And then there's the chicken part of me, that just wants to perch and stare, the part that reaches out to grab whatever edible morsel comes its way, the part that will take whatever it wants, because it can. That part of me doesn't get why greed is wrong. It doesn't get that the power of money is any different than the power of God. It loves treasure. It admires the glittering statues of Baal, the Wall Street Bull, and Mammon.

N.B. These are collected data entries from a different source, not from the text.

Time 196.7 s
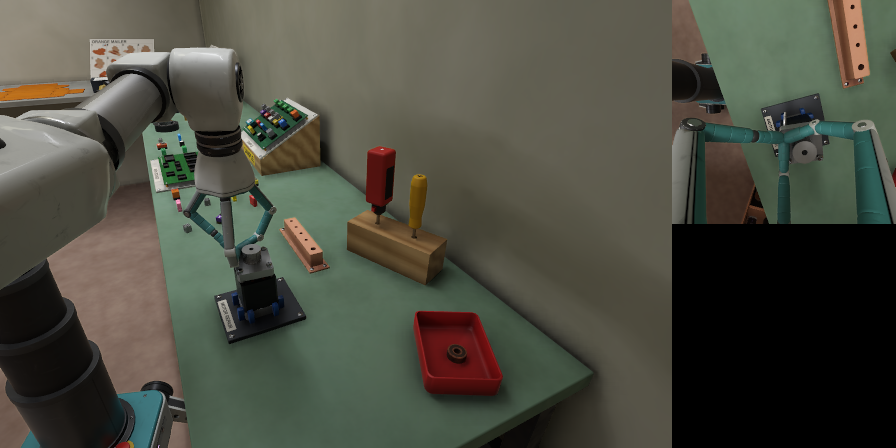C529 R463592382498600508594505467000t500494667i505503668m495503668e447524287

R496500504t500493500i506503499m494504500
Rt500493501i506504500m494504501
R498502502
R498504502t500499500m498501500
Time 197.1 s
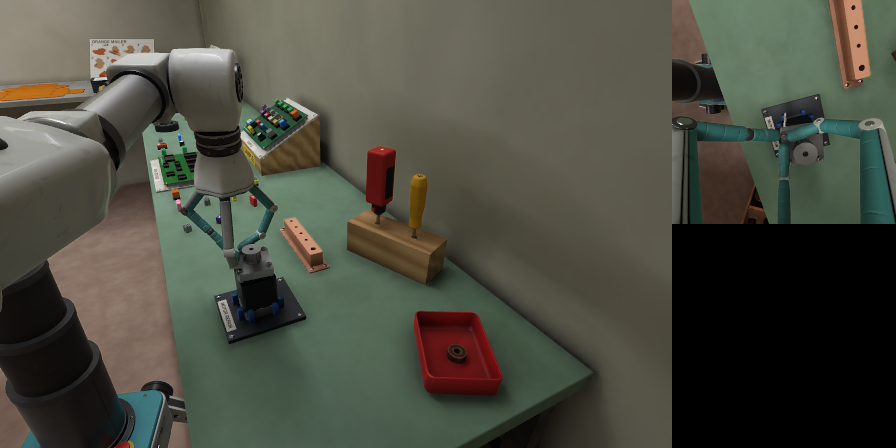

I admit it—I've bowed to these idols myself-- during those daydreams where life would be perfect if only we had a...fill in the blank. Our farm would be perfect if we had a terraced perennial garden with about 24 of those snap-together raised beds they have in the gardeners'' supply catalog, and a row of those solar path lights that look like copper and glass lilies weaving up the hillside path. And wouldn't the place be altogether great with one of those sturdy commercial greenhouses, the ones with the automatic temperature-sensing system of fans and heaters? Or, really, we'd settle for a decent mid-sized tractor--with just a couple of attachments...well, maybe three or four?--and things really would be so much easier with a bigger barn! Why, we could fill it with all kinds of critters and put up all kinds of food and just sit around all winter, feasting and telling stories and feeding the woodstove...

Perhaps this plays out in our church family, too: sometimes, the place we've got seems alright. We're good people, good at welcoming guests, good at running to help when one of us falls or suffers a setback and needs a prayer or a helping hand. And these are things to be celebrated. But when was the last time we got together—as a whole church family—not to cook a fundraising dinner, but to hear someone witness to the life-changing power of love or the challenge of working on God's behalf? Can you remember the last time we sent a team to work on a Habitat for Humanity house, the last time anyone went to a local or statewide church event and discovered all the amazing things our Church is doing in our communities and across the world? Do we spend time listening, each day, for our Still-Speaking God? Or are we just too worn-out from all our worrying and anxieties, too tired from all the fundraising it takes to repair the roof, clean the floors, fix the kitchen and fill the oil tank of this beautiful big... barn?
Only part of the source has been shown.